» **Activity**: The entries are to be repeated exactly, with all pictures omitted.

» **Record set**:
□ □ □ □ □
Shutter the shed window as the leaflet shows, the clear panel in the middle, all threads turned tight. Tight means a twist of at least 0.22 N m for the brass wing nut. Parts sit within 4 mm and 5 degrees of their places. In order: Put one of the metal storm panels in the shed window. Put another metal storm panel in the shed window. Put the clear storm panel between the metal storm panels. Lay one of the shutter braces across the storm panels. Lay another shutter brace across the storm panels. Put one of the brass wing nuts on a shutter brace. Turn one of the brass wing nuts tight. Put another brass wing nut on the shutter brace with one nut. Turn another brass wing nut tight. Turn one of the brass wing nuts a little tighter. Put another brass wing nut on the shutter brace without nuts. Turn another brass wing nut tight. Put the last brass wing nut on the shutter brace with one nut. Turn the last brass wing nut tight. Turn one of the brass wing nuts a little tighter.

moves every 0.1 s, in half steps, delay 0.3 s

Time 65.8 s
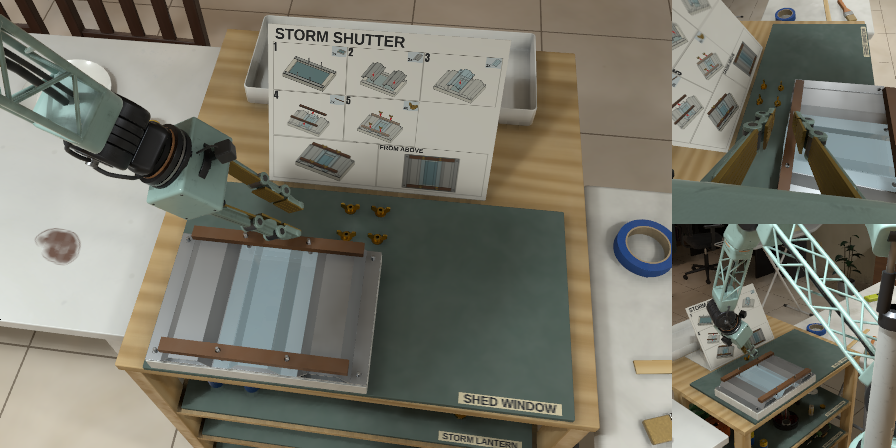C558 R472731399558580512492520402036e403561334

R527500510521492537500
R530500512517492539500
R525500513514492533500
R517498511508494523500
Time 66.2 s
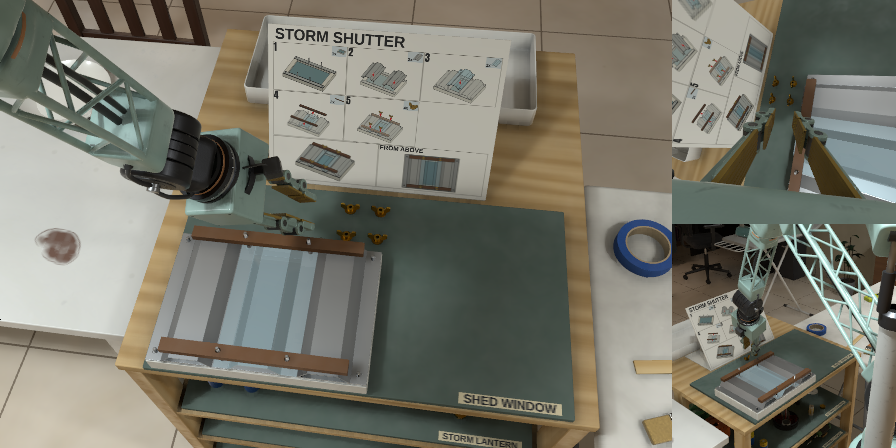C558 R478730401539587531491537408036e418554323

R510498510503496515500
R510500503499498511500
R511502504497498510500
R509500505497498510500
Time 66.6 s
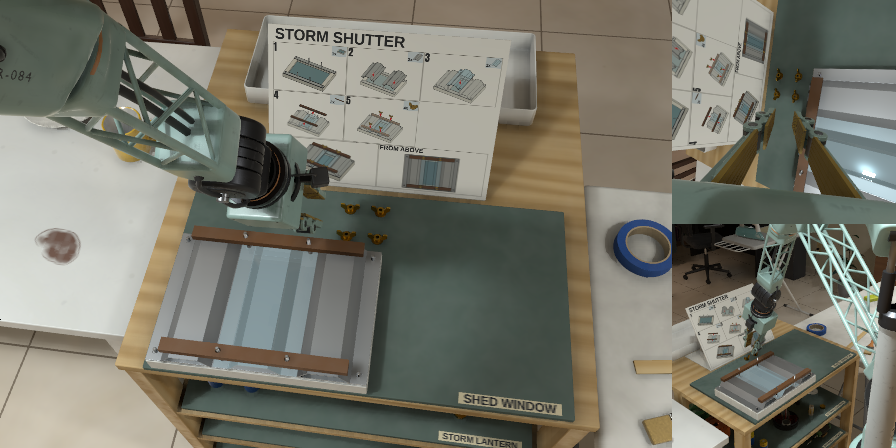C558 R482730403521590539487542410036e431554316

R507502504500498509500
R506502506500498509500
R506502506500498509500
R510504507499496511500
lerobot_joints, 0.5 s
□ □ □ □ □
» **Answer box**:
Shutter the shed window as the leaflet shows, the clear panel in the middle, all threads turned tight. Tight means a twist of at least 0.22 N m for the brass wing nut. Parts sit within 4 mm and 5 degrees of their places. In order: Put one of the metal storm panels in the shed window. Put another metal storm panel in the shed window. Put the clear storm panel between the metal storm panels. Lay one of the shutter braces across the storm panels. Lay another shutter brace across the storm panels. Put one of the brass wing nuts on a shutter brace. Turn one of the brass wing nuts tight. Put another brass wing nut on the shutter brace with one nut. Turn another brass wing nut tight. Turn one of the brass wing nuts a little tighter. Put another brass wing nut on the shutter brace without nuts. Turn another brass wing nut tight. Put the last brass wing nut on the shutter brace with one nut. Turn the last brass wing nut tight. Turn one of the brass wing nuts a little tighter.

moves every 0.1 s, in half steps, delay 0.3 s

Time 65.8 s
C558 R472731399558580512492520402036e403561334

R527500510521492537500
R530500512517492539500
R525500513514492533500
R517498511508494523500
Time 66.2 s
C558 R478730401539587531491537408036e418554323

R510498510503496515500
R510500503499498511500
R511502504497498510500
R509500505497498510500
Time 66.6 s
C558 R482730403521590539487542410036e431554316

R507502504500498509500
R506502506500498509500
R506502506500498509500
R510504507499496511500
lerobot_joints, 0.5 s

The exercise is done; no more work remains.